Would you please explain more about the actual joint training of Act3d and DiffusionPlanner?

Regards, Dongjie

zhouxian commented 8 months ago

Hi, in our latest exps we found that simply training the models separately would yield similar/even better performance. Joint training is not needed any more.

ManUtdMoon commented 8 months ago

Hi, in our latest exps we found that simply training the models separately would yield similar/even better performance. Joint training is not needed any more.

Hi Zhou, thank you for your quick reply!

I think seperate training needs relabeling of the keypose. Could you please show me how it is done in the code? Thank you!

zhouxian commented 8 months ago

What do you mean relabeling? We use the same strategy for both act3d and chained diffuser for extracting keyframes.

On Tue, Dec 26, 2023 at 4:46 PM Dongjie Yu @.***> wrote:

Hi, in our latest exps we found that simply training the models separately would yield similar/even better performance. Joint training is not needed any more.

Hi Zhou, thank you for your quick reply!

I think seperate training needs relabeling of the keypose. Could you please show me how it is done in the code? Thank you!

— Reply to this email directly, view it on GitHub https://github.com/zhouxian/act3d-chained-diffuser/issues/11#issuecomment-1869846484, or unsubscribe https://github.com/notifications/unsubscribe-auth/AEV4V6OHGFX73HADGXKNZHTYLNVWZAVCNFSM6AAAAABBDMKP3GVHI2DSMVQWIX3LMV43OSLTON2WKQ3PNVWWK3TUHMYTQNRZHA2DMNBYGQ . You are receiving this because you commented.Message ID: @.***>

ManUtdMoon commented 8 months ago

The paper mentioned that goal gripper pose is not ground truth but predicted by the action detector. Therefore, during training, I think the target keypose should be relabeled by act3d instead of taking from the ground truth. Is there something wrong with my understanding?

zhouxian commented 8 months ago

You can simply train them separately and use gt pose during training. At inference time act3d can be used to key pose prediction.

On Tue, Dec 26, 2023 at 5:17 PM Dongjie Yu @.***> wrote:

The paper mentioned that goal gripper pose is not ground truth but predicted by the action detector. Therefore, during training, I think the target keypose should be relabeled by act3d instead of taking from the ground truth. Is there something wrong with my understanding?

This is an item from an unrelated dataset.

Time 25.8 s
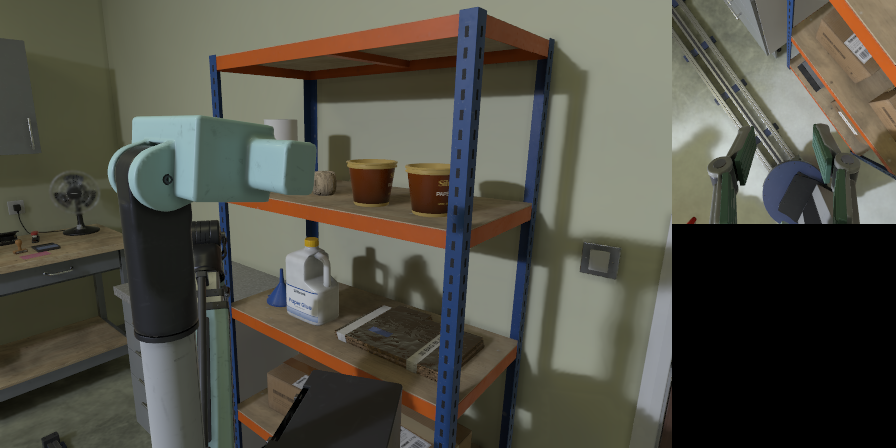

— Reply to this email directly, view it on GitHub https://github.com/zhouxian/act3d-chained-diffuser/issues/11#issuecomment-1869857650, or unsubscribe https://github.com/notifications/unsubscribe-auth/AEV4V6OBMFLKE7FVFYSXMYDYLNZKTAVCNFSM6AAAAABBDMKP3GVHI2DSMVQWIX3LMV43OSLTON2WKQ3PNVWWK3TUHMYTQNRZHA2TONRVGA . You are receiving this because you commented.Message ID: @.***>

ManUtdMoon commented 8 months ago

Thank you for your answers! Have a nice day!